Tinea corporis commonly occurs following contact with infected household pets or farm animals, but occasional cases result from contact with wild mammals or contaminated soil. M. canis is a frequent cause of human infection, and T. verrucosutn infection is common in rural areas. Tinea corporis is more common among individuals in regular contact with animals or with the soil. Human-to-human spread of infection with geophilic or zoophilic species is unusual.

Essential investigations and their interpretation

Material for mycological investigation should be collected from the raised border of the lesion by scraping outwards with a blunt scalpel held perpendicular to the skin. If vesicles are present, the entire top should be submitted for examination.
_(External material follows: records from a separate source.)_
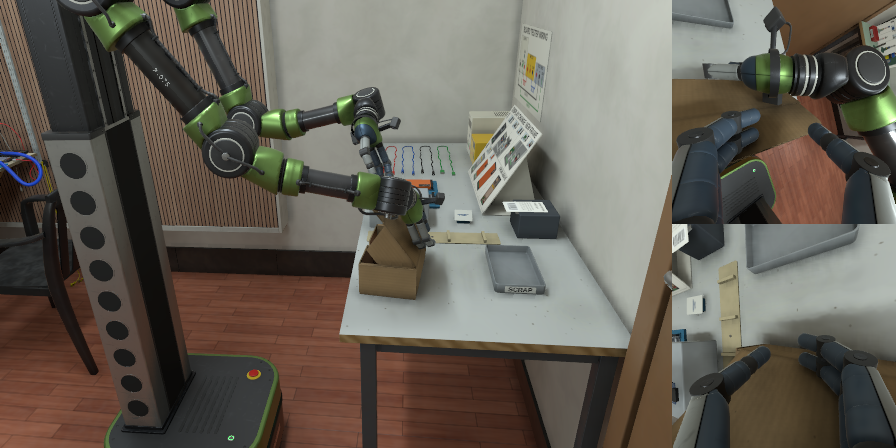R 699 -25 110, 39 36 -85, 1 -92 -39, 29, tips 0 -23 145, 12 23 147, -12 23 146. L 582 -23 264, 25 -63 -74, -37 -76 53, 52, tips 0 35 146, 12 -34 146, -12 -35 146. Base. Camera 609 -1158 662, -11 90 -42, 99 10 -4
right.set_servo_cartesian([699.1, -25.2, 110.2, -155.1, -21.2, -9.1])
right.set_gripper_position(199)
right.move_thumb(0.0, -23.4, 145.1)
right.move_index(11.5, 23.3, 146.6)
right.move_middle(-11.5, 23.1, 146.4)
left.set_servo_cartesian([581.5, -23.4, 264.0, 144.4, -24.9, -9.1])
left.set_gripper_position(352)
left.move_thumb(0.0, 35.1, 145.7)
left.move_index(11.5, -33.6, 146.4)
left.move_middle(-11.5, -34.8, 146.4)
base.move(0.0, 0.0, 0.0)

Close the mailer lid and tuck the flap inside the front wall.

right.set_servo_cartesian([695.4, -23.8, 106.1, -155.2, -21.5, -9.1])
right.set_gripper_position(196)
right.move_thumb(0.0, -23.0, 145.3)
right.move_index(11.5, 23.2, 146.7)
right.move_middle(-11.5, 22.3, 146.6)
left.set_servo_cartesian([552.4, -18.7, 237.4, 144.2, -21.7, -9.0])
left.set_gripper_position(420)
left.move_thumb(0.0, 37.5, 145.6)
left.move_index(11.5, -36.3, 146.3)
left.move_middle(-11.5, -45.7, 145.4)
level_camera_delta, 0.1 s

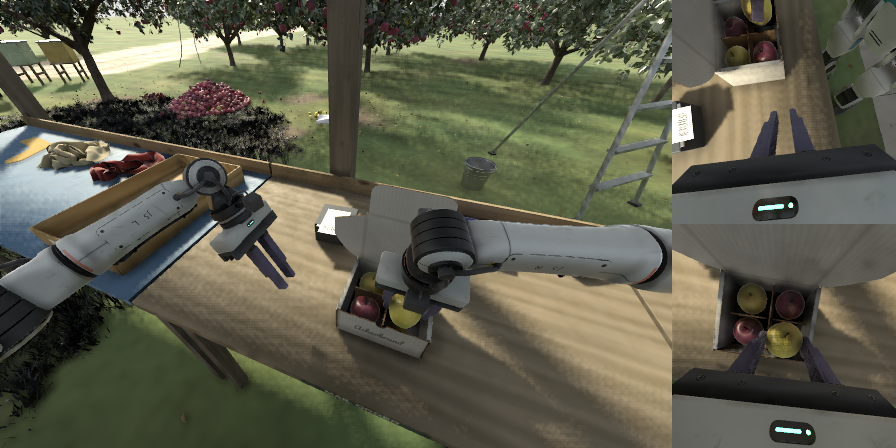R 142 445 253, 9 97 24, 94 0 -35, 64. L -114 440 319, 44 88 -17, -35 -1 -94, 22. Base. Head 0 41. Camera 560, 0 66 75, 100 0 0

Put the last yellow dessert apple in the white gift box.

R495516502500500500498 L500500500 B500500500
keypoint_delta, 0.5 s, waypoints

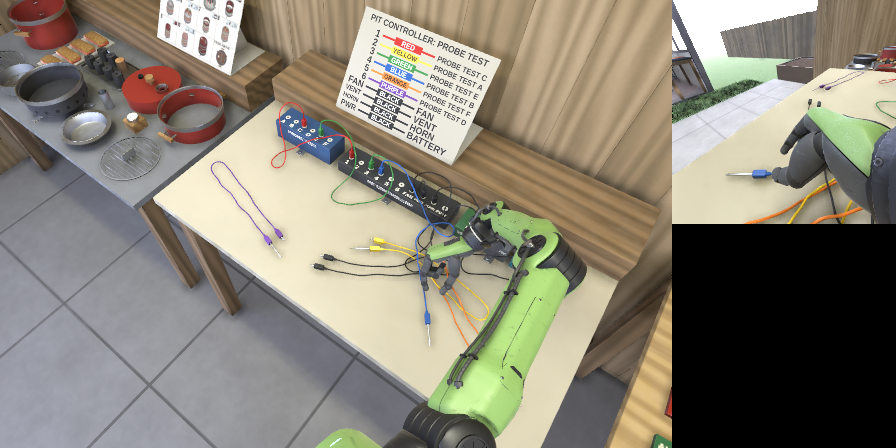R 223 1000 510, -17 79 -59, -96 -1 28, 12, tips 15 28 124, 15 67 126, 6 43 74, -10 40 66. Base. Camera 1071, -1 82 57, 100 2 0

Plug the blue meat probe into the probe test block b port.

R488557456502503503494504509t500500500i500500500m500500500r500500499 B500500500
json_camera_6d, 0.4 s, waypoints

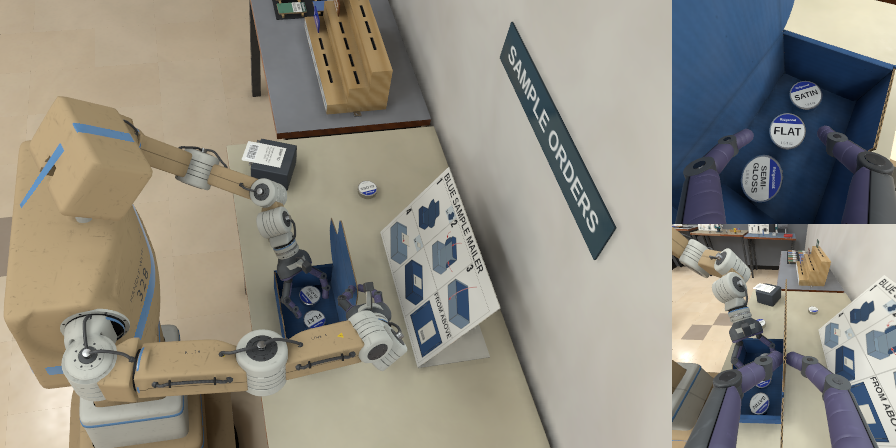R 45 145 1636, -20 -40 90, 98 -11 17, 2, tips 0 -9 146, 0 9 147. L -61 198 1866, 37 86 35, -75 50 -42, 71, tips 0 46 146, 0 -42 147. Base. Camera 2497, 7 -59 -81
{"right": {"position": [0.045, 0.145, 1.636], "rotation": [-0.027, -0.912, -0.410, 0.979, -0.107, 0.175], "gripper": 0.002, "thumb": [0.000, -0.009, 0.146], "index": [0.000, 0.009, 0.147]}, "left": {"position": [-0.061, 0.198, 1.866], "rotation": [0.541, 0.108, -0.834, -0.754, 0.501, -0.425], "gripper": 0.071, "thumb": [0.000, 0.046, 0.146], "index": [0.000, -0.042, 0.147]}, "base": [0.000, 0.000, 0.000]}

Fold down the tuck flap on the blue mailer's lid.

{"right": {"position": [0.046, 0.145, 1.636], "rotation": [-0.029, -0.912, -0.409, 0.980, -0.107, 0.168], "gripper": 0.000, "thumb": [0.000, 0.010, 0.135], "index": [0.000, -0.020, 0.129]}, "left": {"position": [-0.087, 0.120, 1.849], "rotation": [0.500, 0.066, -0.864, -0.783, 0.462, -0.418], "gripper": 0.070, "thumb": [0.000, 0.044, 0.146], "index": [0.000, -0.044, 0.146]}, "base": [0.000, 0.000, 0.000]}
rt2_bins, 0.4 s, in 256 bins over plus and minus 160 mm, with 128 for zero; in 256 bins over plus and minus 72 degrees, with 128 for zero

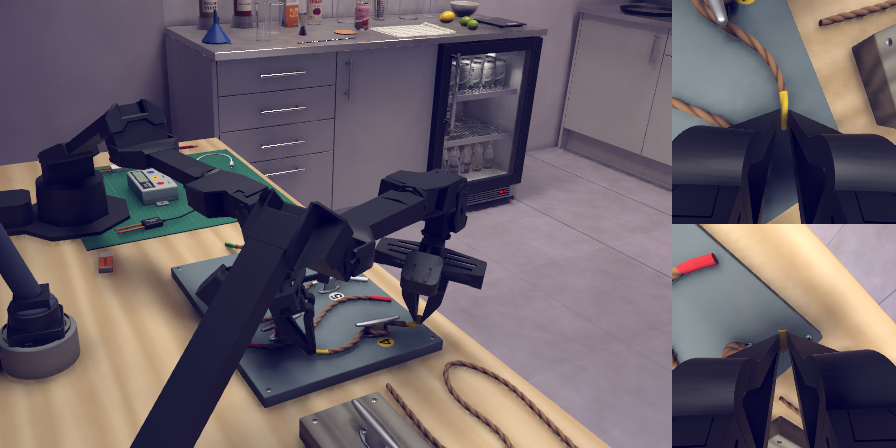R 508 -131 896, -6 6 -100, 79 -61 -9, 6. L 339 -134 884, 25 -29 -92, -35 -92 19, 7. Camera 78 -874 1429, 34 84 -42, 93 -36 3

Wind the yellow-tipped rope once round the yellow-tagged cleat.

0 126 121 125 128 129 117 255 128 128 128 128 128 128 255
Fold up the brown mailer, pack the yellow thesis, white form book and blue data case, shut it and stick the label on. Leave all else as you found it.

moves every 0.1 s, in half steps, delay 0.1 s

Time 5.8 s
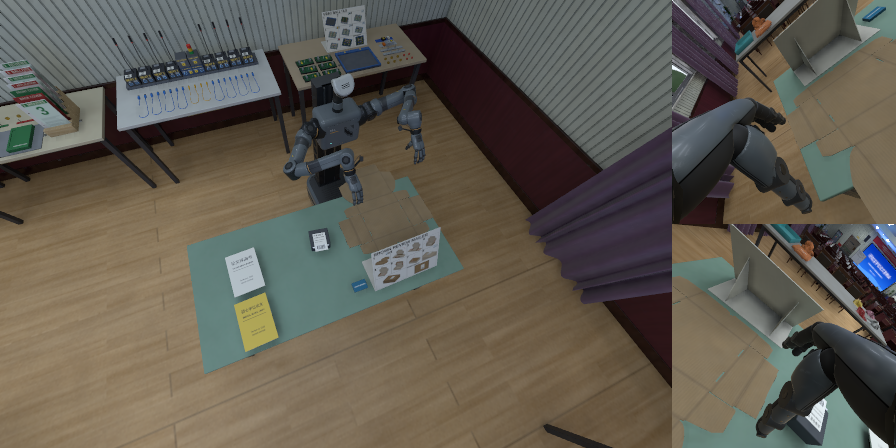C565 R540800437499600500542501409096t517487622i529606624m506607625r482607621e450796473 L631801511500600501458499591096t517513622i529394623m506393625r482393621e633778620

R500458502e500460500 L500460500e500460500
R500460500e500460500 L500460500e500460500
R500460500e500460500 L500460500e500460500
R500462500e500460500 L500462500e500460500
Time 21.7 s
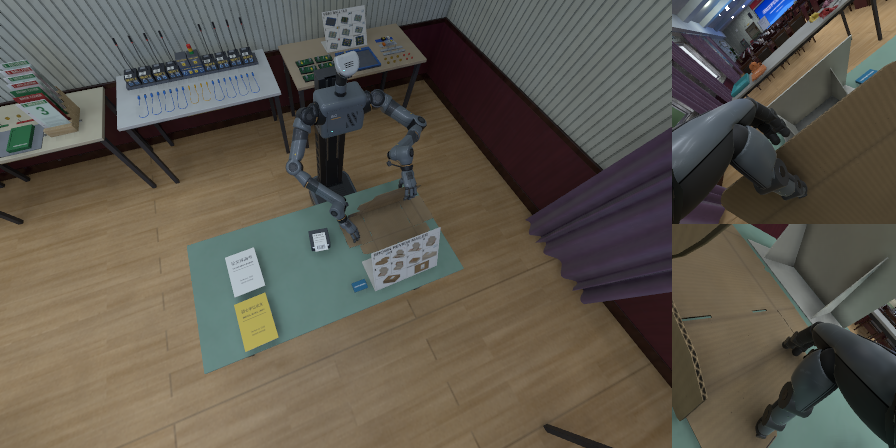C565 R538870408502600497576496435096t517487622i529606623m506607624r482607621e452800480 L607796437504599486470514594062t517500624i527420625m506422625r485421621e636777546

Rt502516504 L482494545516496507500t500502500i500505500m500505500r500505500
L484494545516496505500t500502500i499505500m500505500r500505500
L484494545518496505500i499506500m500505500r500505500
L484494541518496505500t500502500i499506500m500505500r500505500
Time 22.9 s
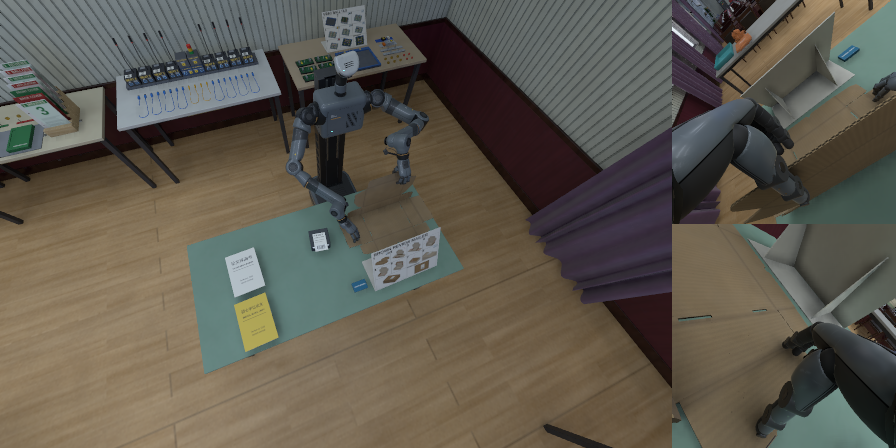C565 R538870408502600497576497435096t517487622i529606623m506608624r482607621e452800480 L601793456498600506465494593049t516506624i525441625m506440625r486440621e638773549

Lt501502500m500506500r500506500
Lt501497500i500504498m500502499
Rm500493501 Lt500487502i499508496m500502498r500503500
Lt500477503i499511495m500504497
Direct microscopic examination of infected material should reveal the branching hyphae characteristic of a dermatophyte infection.

Isolation of the aetiological agent in culture will permit the species of fungus involved to be determined. This will provide information as to the source of the infection and aid the selection of appropriate treatment.

Management of Tinea Corporis

Topical antifungal preparations are the treatment of choice for localized lesions. Four imidazoles (clotrimazole, econazole, miconazole and sulconazole) and two allylamine compounds (naftifine and terbinafine) are available in a number of topical formulations. All give similar high cure rates (70-100%) and side-effects are uncommon. These drugs should be applied morning and evening for 2-4 weeks. Treatment should be continued for at least 1 week after the lesions have cleared and the medication should be applied at least 3 cm beyond the advancing margin of the lesion.

If the lesions are extensive or the patient fails to respond to topical preparations, oral treatment is usually indicated. Itraconazole (100 mg/day for 2 weeks) and terbinafine (250 mg/day for 2-4 weeks) have proved more effective than griseofulvin (10 mg/kg per day for 4 weeks).